Je gratifie Keith d’un regard glacial dans l’espoir qu’il saisisse qu’au moindre signe de panique qui le pousserait à la dénoncer, je le tuerais.

— Je le sais bien, Zara. Ce n’est pas ça qui m’embête, dit-elle en cachant son visage entre ses mains.

— Alors, qu’est-ce que c’est ? demande Keith.

— Que vous m’ayez vue toute nue.

Keith étouffe un juron et ferme la portière en secouant la tête comme pour faire comprendre qu’elle est siphonnée. C’est peut-être le cas. Peut-être le sommes-nous tous, mais impossible pour Keith et moi de retenir notre rire plus longtemps.

Betty prend une longue douche, et je commande des pizzas que nous gobons en deux bouchées. C’est tellement bon de l’avoir de nouveau parmi nous, même si ses yeux sont voilés et qu’elle paraît plus vieille et plus fragile.

— Pourquoi est-ce que tu n’es pas revenue, mamie ? je murmure.

Nous sommes assises sur le divan, une boîte de pizza vide devant nous.

Des larmes poignent au coin de ses yeux. Après quelques instants, elle finit par se tourner vers moi.

— Je pensais que je serais plus utile en tuant qu’en passant le plus clair de mon temps dans une ambulance. Je ne sais pas. C’est juste que… quand elle est morte… Tu n’imagines pas à quel point j’ai eu du mal à ne pas garder ma forme animale. Je voulais demeurer sauvage et tuer sans avoir à réfléchir. Et c’est toujours le cas.

Je ferme la boîte de pizza en soupirant.

— Ça doit être agréable de ne pas avoir à réfléchir.
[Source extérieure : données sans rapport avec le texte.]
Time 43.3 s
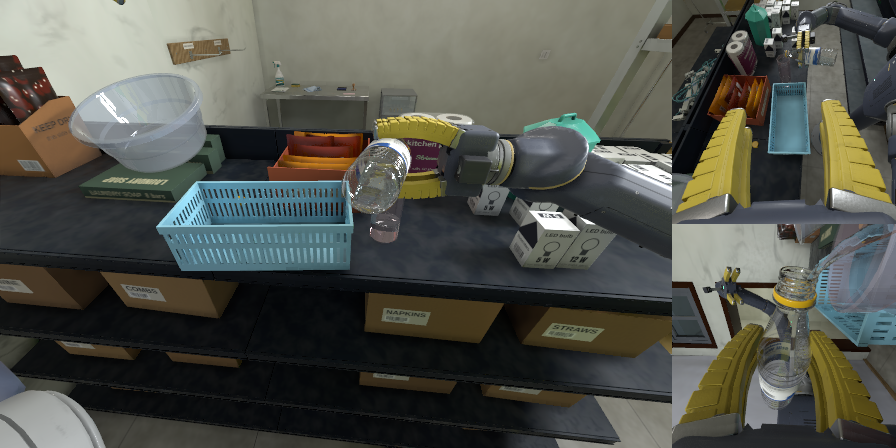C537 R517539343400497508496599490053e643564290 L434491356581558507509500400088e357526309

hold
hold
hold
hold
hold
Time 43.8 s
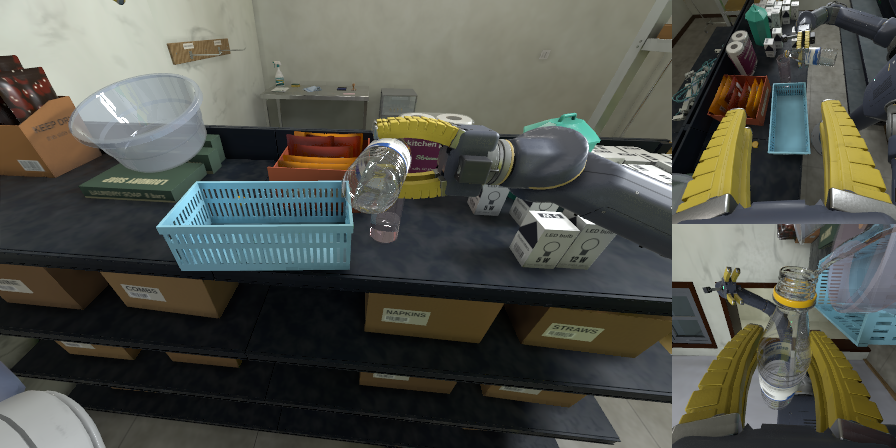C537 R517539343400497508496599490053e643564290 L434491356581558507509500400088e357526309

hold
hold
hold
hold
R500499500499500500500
— Oui, mais c’est pour les trouillards, dit-elle après une courte pause. J’étais une trouillarde.

— Tu souffrais.

— Dans ces moments-là, on est censé se battre, et non se laisser aller ! lance-t-elle avec une pointe de mépris dans la voix.
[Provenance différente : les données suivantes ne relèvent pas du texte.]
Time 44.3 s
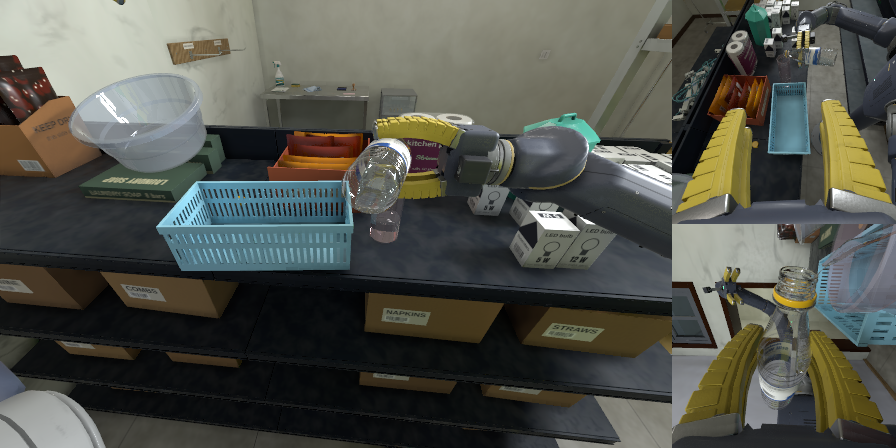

— C’était peut-être ta façon de te battre. Ce n’était ni la bonne ni la mauvaise, mais juste la façon de Betty White.

Nous avons eu notre lot d’émotions pour la soirée. Nick et moi sommes censés patrouiller ensemble ce soir encore, mais, comme il n’est toujours pas rentré à dix-huit heures, je déblaye l’allée et les marches pour la huit millième fois et m’apprête à partir seule. Mais, soudain, tout se passe très vite. Ça commence par cette horrible odeur de pourriture et de mort, et ça se poursuit avec un coup sur ma tête et ma chute dans la neige.